Figure 3. Number of recorded storm events by month for the five most common event types in 2025.

Figure 3 shows how the five most common storm event types were distributed across the months of 2025. The grouped bars make it easier to compare event types within the same month. This figure is useful because some storm events may be more seasonal than others. For example, some events may appear more often in warmer months, while winter-related events may appear more often in colder months. This helps show that storm activity changes throughout the year instead of staying the same every month.

Question 4: Which states had the highest total population health impact from storm events in 2025?

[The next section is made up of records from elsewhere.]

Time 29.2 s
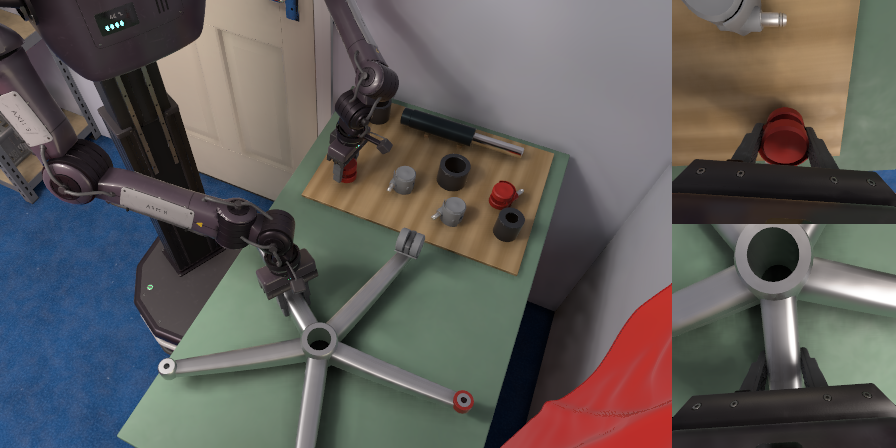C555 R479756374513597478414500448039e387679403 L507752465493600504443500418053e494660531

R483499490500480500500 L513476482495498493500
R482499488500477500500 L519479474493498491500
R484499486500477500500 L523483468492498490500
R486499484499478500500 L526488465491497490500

For my own question, I wanted to look at which states had the highest total population health impact from storm events. This is interesting because a state may have many storm events, but that does not always mean it had the most injuries or deaths. To answer this question, I grouped the data by STATE and calculated the total fatalities, total injuries, and total health impact for each state.

# Load necessary library
library(dplyr)

# Group the cleaned dataset by state.
# This helps compare the human impact of storm events across states.
health_by_state <- storm_clean %>%
  group_by(STATE) %>%
  
  # For each state, calculate total fatalities, total injuries,
  # and the combined population health impact.
  summarize(
    total_fatalities = sum(total_fatalities, na.rm = TRUE),
    total_injuries = sum(total_injuries, na.rm = TRUE),
    total_health_impact = sum(health_impact, na.rm = TRUE),
    .groups = "drop"
  ) %>%
  
  # Arrange states from highest to lowest health impact.
  arrange(desc(total_health_impact))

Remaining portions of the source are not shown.